Right on time (which is more than can be said for the other stages apparently), Wally and his two bandmates walked onto the stage, and wasted no time in breaking into newest single Eyes Wide Open, which was brilliant. Wally’s voice was perfect, just as it had been the times I had seen him with The Basics, and he somehow seemed more suited to this role as frontman rather than being stuck behind the drums for a whole set.

Opening with Eyes Wide Open was a risky move, but Wally justified it by playing a very solid all-round set with very few downswings. There were plenty of technical problems, but this was hardly a surprise given the intricateness of the stage setup, and Wally dealt with them in a very entertaining manner.

His stage banter was spot on, and only demonstrated further that he’s pretty much the nicest guy ever. There were heaps of new songs in Gotye’s set, but it was one of the older ones, Heart’s A Mess, which got the biggest response from the crowd, even though I personally was a bit indifferent to it live.
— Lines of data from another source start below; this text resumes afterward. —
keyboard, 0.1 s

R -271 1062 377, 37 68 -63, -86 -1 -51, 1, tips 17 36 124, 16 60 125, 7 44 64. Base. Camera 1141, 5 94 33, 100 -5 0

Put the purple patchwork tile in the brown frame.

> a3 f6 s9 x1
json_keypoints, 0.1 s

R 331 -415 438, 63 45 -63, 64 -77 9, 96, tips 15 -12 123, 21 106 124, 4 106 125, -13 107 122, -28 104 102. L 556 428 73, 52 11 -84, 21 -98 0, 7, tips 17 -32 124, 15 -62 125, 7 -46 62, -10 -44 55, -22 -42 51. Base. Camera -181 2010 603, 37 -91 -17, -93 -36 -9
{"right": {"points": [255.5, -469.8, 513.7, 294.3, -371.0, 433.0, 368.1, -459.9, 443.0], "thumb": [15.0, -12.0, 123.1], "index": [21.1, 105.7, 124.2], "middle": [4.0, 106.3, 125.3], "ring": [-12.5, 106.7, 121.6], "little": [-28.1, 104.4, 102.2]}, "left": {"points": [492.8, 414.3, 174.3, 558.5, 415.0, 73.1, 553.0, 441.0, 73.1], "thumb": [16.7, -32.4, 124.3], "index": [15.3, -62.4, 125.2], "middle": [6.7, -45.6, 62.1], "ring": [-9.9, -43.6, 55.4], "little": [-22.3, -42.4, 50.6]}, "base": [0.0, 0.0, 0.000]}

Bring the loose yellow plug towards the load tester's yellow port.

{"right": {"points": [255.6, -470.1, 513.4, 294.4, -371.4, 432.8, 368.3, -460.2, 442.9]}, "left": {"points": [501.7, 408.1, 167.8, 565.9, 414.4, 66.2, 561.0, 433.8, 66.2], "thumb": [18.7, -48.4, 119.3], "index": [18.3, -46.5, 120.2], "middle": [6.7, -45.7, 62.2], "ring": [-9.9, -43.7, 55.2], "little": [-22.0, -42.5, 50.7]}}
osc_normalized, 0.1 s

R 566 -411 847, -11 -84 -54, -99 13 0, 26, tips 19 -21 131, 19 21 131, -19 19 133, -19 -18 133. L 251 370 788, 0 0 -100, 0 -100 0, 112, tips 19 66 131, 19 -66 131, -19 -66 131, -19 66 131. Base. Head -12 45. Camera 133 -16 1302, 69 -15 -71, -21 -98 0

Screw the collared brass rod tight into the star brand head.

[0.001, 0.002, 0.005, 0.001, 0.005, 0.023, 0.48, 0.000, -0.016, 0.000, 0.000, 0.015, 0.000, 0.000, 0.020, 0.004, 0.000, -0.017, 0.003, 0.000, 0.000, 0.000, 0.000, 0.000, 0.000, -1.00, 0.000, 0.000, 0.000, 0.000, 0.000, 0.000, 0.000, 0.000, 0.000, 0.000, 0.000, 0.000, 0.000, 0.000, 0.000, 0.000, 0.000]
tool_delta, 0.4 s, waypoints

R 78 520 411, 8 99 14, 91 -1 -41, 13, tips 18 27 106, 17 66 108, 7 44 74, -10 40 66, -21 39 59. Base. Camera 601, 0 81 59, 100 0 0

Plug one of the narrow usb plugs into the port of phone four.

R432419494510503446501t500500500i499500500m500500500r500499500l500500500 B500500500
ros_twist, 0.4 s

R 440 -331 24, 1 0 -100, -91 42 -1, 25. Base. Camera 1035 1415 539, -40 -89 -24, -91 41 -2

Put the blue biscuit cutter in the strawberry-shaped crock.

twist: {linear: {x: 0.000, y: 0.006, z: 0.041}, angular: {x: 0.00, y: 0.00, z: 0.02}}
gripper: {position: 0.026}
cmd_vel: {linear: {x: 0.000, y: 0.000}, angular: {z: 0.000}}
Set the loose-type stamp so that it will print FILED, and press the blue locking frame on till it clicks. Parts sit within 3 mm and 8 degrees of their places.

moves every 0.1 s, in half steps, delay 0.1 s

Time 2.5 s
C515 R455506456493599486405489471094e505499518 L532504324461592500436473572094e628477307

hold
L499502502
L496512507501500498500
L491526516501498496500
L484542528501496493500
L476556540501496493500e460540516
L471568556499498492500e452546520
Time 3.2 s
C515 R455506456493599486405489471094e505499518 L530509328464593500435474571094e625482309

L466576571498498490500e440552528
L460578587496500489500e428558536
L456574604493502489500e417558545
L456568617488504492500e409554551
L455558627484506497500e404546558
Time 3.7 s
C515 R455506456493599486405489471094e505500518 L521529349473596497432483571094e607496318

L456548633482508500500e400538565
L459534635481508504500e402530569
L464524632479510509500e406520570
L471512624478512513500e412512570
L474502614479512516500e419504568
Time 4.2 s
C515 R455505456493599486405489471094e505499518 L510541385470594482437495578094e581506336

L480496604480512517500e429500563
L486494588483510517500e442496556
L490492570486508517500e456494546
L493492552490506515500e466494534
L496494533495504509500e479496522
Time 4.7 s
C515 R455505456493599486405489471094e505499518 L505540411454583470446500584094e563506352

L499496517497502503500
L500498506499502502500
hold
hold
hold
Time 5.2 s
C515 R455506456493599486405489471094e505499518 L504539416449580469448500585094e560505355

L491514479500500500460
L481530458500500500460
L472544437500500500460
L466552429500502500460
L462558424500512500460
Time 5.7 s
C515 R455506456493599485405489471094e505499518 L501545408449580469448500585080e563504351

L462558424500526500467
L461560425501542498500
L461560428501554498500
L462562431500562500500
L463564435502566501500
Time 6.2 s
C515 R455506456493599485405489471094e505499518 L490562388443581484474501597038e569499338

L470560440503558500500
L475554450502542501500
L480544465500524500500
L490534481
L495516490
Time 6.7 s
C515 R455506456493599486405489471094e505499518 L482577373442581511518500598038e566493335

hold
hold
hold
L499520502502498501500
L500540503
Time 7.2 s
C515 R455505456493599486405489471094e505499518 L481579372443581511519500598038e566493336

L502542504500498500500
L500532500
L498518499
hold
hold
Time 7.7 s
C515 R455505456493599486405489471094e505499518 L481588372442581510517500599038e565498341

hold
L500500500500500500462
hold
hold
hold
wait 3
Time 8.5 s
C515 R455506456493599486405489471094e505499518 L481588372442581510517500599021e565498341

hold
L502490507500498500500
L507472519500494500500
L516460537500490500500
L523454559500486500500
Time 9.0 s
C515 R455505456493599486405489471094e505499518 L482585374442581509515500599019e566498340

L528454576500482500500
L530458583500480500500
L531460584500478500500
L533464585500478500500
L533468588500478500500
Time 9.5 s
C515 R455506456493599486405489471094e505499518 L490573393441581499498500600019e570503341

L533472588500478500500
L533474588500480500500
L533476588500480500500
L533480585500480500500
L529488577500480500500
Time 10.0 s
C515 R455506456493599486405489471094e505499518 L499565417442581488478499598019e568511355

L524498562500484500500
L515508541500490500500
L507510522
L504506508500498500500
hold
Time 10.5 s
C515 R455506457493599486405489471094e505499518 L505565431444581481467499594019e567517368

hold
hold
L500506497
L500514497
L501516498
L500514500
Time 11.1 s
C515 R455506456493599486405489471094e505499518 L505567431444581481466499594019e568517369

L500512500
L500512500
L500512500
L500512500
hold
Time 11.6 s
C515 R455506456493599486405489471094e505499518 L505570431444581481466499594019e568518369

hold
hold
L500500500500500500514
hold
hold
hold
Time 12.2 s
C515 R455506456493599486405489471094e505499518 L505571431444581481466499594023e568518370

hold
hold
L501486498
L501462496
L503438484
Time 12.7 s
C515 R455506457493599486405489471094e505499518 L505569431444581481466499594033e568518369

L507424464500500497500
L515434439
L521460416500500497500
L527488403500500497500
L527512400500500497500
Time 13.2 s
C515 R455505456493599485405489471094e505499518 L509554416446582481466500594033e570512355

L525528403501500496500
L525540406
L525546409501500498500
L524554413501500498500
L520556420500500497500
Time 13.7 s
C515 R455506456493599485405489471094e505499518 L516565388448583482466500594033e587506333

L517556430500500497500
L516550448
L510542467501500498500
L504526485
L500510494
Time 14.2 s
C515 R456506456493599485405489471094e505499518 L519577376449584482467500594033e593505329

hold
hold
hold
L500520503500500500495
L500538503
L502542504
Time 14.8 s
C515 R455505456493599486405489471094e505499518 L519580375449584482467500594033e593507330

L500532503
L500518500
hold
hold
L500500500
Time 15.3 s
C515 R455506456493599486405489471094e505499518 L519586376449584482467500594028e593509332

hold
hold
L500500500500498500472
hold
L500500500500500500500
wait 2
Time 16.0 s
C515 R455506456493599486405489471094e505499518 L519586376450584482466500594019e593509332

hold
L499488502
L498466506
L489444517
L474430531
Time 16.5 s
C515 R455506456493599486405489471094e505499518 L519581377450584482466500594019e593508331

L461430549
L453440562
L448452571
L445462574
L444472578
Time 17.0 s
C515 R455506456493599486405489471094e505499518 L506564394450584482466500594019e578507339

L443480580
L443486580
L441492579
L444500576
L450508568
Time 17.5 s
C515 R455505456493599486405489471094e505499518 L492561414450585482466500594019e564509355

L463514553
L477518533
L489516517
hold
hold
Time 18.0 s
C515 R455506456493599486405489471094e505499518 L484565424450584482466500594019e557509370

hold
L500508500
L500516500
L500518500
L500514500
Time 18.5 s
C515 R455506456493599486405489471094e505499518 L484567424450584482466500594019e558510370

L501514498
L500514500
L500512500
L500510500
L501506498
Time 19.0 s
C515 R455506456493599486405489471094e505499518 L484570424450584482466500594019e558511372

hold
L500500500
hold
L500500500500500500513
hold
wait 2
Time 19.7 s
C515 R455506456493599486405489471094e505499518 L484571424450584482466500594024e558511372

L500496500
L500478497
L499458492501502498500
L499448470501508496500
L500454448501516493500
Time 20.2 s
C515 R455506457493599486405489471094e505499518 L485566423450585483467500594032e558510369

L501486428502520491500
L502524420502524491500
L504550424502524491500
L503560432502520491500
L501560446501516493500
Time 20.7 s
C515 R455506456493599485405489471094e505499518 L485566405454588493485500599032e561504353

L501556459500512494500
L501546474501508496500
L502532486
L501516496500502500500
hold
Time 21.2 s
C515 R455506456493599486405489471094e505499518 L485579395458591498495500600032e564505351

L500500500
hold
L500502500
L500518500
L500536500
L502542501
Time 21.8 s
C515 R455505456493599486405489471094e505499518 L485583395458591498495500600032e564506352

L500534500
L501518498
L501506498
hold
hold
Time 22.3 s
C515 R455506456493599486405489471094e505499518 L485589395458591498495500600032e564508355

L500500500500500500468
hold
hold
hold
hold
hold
For his last few songs Gotye called a saxophonist onto stage, and this addition saw a much more upbeat end to Gotye’s set that had the river stage dancing away the night. The closer of  Learnalilgivinanlovin in particular was all kinds of fun.

Gotye was a great end to Laneway. I’m never going to absolutely love his type of sample and tracking heavy music, simply because I always prefer actually seeing people play the instruments on stage rather than calling them into being with the press of a button, no matter how creatively this is implemented, but for what this set was it was fantastic, and the river stage could not have been a better backdrop for it.

So, that was my Laneway.

I have mixed thoughts, as you can probably tell by now. If this had been my first Laneway, I have no doubt that I would be raving about it, however given the experience of last year I was left slightly disappointed. The atmosphere and crowd inexplicably just weren’t quite what I remember.

This was compounded by the fact that, while there were undoubtedly a myriad of amazing bands playing, many of these just weren’t festival bands. I was left feeling very underwhelmed by the whole experience at times, however Local Natives and Les Savy Fav were unquestionably the highlights of my day, and both were worth the ticket price alone.

But I’ve over-analysed things (as a reviewer has to). Ultimately I had a really fun day and enjoyed some good and at times great music while surrounded by friends. Everything else is just white noise.

2 Responses to “Laneway Review”

  1. nice review mate. definitely agree – the warpaint/local natives double on the river stage was by far the highlight of the festival.